Vehicle sales – % change – profitable

Range Rover 47,290 (16.2) Yes

Range Rover Sport 74,277 (7.6) Yes

Range Rover Evoque 85,106 +24.7 Yes

Range Rover Velar 52,902 (18.4) Yes

Discovery 33,674 (17.5) No

Discovery Sport 74,568 (15.2) Yes

Defender 249 (new model) Yes

Jaguar XJ 3,535 (model run-out) No

Jaguar XF 11,726 (56.7) No

Jaguar XE 21,949 (27.9) No

Jaguar F-Pace 43,388 (17.6) Yes

Jaguar E-Pace 37,894 (18.9) No

Jaguar I-Pace 15,867 +40.0 Yes

Jaguar F-Type 6,234 (20.8) No

So, what does the company need to do as regards its model line-up?

CT: “It would seem that the Land Rover side of the business can do no wrong but I do question the need for the full size Discovery 5 vehicle, as it is now clearly blurred between Range Rover and Defender.

“So maybe Land Rover can get by with six vehicles in the range, with an opportunity for a £25k Baby Land Rover and a stripped out lower cost version of the new Defender (and maybe a pick-up truck) to drive utility sales.

“And I would not bother with a co-called Baby Range Rover leaving that market to the volume players.

“Clearly it is Jaguar where the most serious thinking is required. I would simply can the poor selling XF saloon and focus on electrifying the XJ, XE, J-Pace SUV and drop the F-Type sports car.

“Tesla have proved there is a strong global market for sporty and luxury electric saloon cars, and Jaguar have an opportunity to design some stunning looking high end vehicles with luxury interiors to capitalise on this demand.

“I would be sorely tempted to eventually drop the I-Pace, F-Pace and E-Pace Jaguar SUVs, leaving those market segments to Land Rover, who should focus on SUVs and definitely not succumb to the idea of more road orientated cars – just leave that job to Jaguar.

“The four door electric XE saloon could go slightly larger than the current vehicle with a two door coupe and hatchback added to the range.”

Could partnerships be key going forward – perhaps even a tie-up with Tesla?

CT: “Interestingly the CEO of Tesla – Elon Musk – has recently said that he is open to licensing software and supplying batteries and electric drive units to other automakers.

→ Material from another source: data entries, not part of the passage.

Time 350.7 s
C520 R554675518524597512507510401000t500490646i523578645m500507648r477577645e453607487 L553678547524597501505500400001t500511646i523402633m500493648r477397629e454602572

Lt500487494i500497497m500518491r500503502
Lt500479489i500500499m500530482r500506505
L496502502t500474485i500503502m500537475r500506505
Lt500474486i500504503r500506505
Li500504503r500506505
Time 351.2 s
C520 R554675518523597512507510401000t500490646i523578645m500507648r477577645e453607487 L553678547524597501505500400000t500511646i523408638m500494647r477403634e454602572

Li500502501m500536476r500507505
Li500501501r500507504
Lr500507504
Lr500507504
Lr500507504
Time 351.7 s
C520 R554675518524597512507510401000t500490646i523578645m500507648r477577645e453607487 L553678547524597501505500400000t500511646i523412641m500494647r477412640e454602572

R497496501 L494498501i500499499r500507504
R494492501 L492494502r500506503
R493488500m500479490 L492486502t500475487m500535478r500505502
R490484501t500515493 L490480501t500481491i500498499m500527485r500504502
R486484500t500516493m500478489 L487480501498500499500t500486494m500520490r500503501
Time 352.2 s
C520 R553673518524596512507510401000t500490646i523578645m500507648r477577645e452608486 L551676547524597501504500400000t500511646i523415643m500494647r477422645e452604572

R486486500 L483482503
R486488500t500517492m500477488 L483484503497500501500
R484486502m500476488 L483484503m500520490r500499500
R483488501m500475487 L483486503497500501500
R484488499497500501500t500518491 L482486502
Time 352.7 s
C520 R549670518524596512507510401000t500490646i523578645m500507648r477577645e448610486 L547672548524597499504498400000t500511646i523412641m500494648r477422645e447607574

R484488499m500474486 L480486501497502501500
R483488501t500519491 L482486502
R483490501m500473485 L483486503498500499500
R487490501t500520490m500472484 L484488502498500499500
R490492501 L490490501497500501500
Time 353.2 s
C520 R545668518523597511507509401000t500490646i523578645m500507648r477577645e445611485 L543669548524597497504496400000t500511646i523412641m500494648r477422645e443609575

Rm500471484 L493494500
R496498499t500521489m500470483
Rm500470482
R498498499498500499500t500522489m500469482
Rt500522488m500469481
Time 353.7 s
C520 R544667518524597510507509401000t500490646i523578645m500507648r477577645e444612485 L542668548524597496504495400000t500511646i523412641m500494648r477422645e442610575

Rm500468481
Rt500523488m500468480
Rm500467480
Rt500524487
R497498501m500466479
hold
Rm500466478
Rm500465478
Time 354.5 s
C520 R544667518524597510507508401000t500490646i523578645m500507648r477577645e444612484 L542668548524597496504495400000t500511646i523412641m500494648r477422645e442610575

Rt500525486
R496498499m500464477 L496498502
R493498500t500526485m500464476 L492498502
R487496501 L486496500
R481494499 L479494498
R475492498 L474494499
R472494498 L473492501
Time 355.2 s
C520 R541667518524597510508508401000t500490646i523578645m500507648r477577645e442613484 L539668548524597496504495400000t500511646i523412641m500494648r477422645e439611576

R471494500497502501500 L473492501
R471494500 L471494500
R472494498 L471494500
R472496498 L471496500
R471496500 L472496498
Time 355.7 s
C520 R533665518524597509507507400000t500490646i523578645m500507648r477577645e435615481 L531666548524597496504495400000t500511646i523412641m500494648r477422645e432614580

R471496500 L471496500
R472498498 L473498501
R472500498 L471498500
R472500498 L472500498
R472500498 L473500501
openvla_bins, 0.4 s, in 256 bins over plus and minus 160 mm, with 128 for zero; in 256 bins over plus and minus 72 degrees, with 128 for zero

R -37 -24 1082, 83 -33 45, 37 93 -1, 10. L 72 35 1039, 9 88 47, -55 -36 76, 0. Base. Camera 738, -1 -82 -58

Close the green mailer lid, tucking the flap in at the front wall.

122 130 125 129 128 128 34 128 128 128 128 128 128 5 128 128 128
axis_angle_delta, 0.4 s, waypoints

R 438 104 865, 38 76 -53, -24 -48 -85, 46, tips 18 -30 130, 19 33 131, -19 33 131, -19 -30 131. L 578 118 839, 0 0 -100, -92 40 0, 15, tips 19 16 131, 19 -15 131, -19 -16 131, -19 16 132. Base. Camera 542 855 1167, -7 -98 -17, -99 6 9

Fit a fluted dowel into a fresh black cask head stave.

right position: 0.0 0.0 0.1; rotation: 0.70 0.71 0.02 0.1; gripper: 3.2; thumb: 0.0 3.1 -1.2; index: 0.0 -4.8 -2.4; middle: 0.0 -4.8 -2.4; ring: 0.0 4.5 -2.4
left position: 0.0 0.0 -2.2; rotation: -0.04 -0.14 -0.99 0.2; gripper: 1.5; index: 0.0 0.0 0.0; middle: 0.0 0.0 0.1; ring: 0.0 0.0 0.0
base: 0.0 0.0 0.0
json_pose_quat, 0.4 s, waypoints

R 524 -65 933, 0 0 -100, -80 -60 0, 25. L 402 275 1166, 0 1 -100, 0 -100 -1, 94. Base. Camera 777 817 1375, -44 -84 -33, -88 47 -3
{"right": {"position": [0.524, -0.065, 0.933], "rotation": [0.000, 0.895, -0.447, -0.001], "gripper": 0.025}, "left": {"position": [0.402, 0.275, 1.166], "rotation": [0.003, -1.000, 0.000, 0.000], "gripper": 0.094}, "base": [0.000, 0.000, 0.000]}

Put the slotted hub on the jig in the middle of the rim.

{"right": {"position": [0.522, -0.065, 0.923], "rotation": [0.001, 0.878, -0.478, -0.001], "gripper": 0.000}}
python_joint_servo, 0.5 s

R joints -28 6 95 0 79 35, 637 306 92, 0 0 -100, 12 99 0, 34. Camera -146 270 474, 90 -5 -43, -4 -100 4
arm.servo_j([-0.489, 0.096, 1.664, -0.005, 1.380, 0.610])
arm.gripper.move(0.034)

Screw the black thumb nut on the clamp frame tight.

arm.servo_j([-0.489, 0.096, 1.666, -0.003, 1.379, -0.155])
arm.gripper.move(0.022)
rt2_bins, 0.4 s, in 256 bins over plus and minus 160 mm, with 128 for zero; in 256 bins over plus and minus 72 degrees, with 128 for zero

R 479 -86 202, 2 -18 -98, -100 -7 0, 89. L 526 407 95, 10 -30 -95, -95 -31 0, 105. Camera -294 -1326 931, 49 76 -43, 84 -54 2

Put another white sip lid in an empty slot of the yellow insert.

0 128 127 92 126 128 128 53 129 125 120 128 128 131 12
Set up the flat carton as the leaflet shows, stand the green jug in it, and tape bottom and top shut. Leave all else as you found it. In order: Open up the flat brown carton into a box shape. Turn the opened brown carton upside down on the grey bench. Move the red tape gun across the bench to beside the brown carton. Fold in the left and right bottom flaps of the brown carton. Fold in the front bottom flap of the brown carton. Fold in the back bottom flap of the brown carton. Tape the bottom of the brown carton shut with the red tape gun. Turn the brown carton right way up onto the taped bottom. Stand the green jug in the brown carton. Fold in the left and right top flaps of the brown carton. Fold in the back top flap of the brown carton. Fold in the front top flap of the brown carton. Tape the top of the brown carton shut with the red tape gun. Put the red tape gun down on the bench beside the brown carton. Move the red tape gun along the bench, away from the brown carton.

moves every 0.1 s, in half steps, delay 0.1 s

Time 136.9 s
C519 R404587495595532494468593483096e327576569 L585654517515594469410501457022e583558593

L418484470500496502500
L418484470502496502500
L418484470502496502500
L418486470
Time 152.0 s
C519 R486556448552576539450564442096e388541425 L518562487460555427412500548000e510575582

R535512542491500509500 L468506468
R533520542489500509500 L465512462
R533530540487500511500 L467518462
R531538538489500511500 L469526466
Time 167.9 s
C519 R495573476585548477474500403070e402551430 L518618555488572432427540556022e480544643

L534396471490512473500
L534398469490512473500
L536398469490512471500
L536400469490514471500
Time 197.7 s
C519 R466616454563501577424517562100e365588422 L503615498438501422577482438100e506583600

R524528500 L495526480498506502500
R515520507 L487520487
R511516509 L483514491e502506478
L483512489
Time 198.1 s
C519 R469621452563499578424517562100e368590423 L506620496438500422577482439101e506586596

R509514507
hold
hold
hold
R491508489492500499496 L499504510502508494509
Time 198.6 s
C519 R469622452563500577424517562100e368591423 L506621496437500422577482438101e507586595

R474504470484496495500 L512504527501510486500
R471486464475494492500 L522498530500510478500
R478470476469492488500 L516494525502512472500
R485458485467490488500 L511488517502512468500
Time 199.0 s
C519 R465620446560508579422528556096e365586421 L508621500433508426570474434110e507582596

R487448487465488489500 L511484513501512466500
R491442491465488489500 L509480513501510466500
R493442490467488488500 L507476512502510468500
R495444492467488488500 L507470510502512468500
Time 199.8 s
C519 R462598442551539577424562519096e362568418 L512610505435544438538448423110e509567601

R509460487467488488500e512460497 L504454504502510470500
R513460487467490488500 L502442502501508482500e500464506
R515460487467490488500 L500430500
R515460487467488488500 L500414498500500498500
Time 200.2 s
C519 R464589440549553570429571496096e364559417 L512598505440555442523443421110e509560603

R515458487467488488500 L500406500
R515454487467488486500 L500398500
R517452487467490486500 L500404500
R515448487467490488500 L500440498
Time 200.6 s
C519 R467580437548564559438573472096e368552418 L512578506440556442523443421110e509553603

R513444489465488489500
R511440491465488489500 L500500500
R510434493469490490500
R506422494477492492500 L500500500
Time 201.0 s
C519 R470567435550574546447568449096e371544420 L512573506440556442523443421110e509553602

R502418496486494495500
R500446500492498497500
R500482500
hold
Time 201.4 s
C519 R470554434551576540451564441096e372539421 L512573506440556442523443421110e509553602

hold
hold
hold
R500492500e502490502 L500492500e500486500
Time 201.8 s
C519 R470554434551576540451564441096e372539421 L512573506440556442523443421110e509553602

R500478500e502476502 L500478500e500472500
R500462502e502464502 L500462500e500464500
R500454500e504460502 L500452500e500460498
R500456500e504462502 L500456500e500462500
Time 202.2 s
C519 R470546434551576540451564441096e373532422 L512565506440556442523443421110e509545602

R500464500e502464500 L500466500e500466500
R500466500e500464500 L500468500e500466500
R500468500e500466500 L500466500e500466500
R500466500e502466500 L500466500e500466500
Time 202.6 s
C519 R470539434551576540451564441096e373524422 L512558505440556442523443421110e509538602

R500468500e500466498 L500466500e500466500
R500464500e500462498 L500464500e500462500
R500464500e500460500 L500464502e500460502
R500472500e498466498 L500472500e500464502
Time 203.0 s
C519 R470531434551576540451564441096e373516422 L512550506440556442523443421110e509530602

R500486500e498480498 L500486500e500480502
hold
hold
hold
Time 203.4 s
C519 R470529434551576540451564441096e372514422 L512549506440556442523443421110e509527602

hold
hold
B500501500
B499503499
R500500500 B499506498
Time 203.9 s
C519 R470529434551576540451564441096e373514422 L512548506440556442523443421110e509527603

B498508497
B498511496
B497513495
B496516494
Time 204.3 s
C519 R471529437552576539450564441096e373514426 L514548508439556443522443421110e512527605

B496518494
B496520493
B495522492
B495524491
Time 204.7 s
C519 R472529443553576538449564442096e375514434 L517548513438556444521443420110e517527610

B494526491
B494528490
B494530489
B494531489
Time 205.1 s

“Tesla produces vehicles in the full size luxury sedan, compact executive sedan, mid-size SUV and compact crossover market segments.

“All areas of opportunity for Jaguar especially if the offer was extended to included platform sharing.

“This would then leave Land Rover to focus on the in-house MLA platform. And we know JLR are on the hunt for further significant collaborators.”